С другой стороны, что значит — «спокойно»? Почти три недели под неусыпным надзором. Даже «домой, брата проведать» не отпускали, кони педальные! Так что связь с Сосновским наладить не получилось. Но надо отдать должное, документ сделали. На имя — Сергея Васильевича Волкова. И свободу передвижения по станице не ограничивали. Только вот уезжать не давали. Ребят после проверки куда-то увезли, а я здесь застрял, в качестве не пойми кого. Вроде и не под замком, но точно не свободен. Так как, даже гуляя, поблизости постоянно видел одного или нескольких казачат. Типа — играют они во что-то. Но так, чтобы меня из поля зрения не упускать. А когда решил провести эксперимент и просто, выйдя за околицу, резво потопал по дороге, буквально минут через десять меня догнал Жора верхом на лошади и вежливо вернул обратно. Жора — это мужик, в семью которого меня временно поселили. Хотя он сам обращения «мужик» категорически не приемлет, предпочитая слово казак. Ну да это так — мелкие жизненные нюансы…

А к концу третьей недели все решилось. Двадцать девятого декабря (вот чуял я, что Новый год по-человечески точно не встречу) в станицу приехал отсутствовавший несколько дней Мухин. Приехал не один. Вместе с ним из белой «Нивы» появились еще двое. Первый — мужик лет пятидесяти, с широким, словно вырубленным из куска темного дерева лицом и каким-то квадратным телосложением. Второй — парень где-то моего возраста и моей комплекции. Морда тоже самая обыкновенная. Из особых примет можно отметить только набитые костяшки на кулаках и своеобразную пластику движений. Угу, по ходу — рукопашник…

В общем, они выгрузились, увидели меня и пригласили в хату. Где усадили на табурет, стоящий перед столом. Остальные же расположились так, что мне это сразу не понравилось. То есть здоровяк с Мухиным уселись за большим столом, а парень встал за моей спиной. Но я на него оглядываться не стал и, неопределенно хмыкнув, вопросительно посмотрел на Мухина. Тот, отвечая на мой взгляд, жестко сказал:

— Фули вылупился? Думал, лапшу мне на уши повесил, она и прокатит? Зря думал! А теперь, вот, по твою душу люди из Третьего управления прибыли. Что это значит, сам понимаешь…

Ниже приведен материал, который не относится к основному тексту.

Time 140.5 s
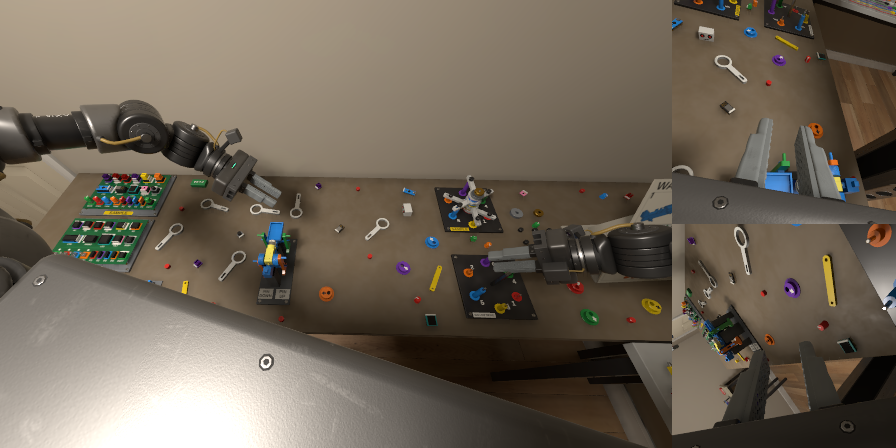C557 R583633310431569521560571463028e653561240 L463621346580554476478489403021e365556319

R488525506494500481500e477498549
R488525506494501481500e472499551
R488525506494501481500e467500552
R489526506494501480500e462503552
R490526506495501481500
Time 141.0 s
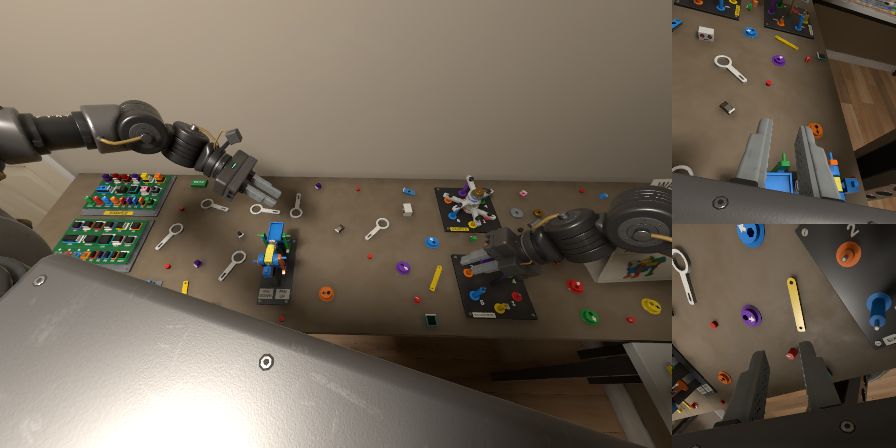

У меня от этих слов внутри все оборвалось. Во, блин, засада! Не поверили. Но в чем именно был прокол? Хотя что за женские вопросы? У меня вся «легенда» из таких вот проколов и допущений состоит. Черт, неужели придется всё выкладывать? Нет, по-любому сразу колоться не буду, погляжу, что же мне предъявят. Придя к этому решению и стараясь не показывать волнения, я удивленно поднял брови:

— Валер, ты чего? Какая лапша? И чем так страшно это Третье управление? Ты уж объясни, а то я с «незалэжной» недавно приехал и здешних приколов еще не знаю.

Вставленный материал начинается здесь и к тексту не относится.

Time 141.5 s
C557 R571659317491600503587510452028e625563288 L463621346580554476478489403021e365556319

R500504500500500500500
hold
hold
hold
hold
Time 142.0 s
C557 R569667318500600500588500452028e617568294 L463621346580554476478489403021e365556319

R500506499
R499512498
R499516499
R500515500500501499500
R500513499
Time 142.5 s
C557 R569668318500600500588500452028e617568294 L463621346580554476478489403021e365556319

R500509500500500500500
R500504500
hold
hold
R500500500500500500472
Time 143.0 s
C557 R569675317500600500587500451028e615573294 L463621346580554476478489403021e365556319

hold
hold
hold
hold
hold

Вместо Мухина ответил сидящий рядом с ним мужик. Кривя рот в презрительной усмешке, он бросил:

— Что, в Бюро неожиданно забыли про «тройку»? Брось, паря, не нужно строить из себя полного идиота! Да и играешь ты плохо. Глазки-то, вон, как забегали… А вообще, пойми две вещи. Первая — я человек слова. А вторая — в говне брода нет! Так что, сука, я тебе слово офицера даю: если сам все расскажешь, то сдохнешь быстро и без мучений. Нет — пуля избавлением покажется!

Ни фига себе подходы! И морда у пожилого такая… Как бы сказать… В общем — зверская. Явно не шутит. Будь я действительно из БОГС, уже испугался бы. Но я не из этой организации, и в кармане у меня шикарный козырь заныкан. Так что до пули дело точно не дойдет. Вот только козырь этот ох как не хочется раскрывать. Ладно, буду держаться до тех пор, пока всерьез шматовать не начнут. А пока словами пугают, постараюсь отмазываться до последнего.